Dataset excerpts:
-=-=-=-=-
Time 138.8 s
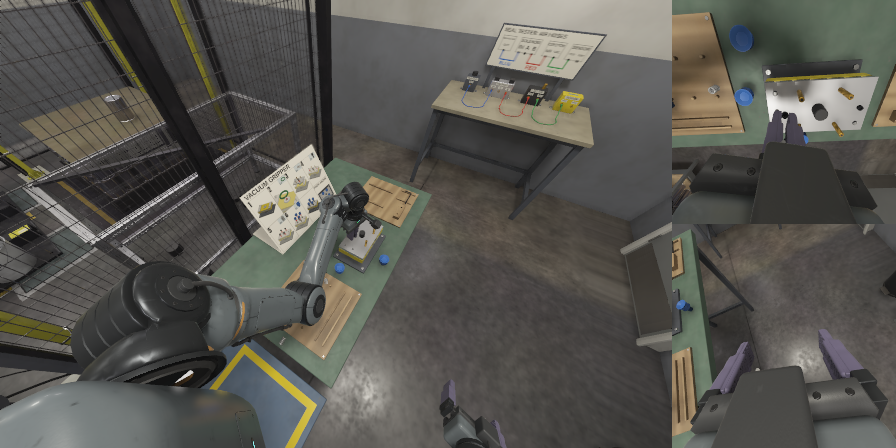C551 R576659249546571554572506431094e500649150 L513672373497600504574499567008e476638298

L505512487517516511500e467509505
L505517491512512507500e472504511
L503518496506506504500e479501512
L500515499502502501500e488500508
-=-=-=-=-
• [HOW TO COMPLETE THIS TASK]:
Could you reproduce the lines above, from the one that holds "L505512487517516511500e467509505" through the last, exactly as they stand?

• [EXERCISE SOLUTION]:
L505512487517516511500e467509505
L505517491512512507500e472504511
L503518496506506504500e479501512
L500515499502502501500e488500508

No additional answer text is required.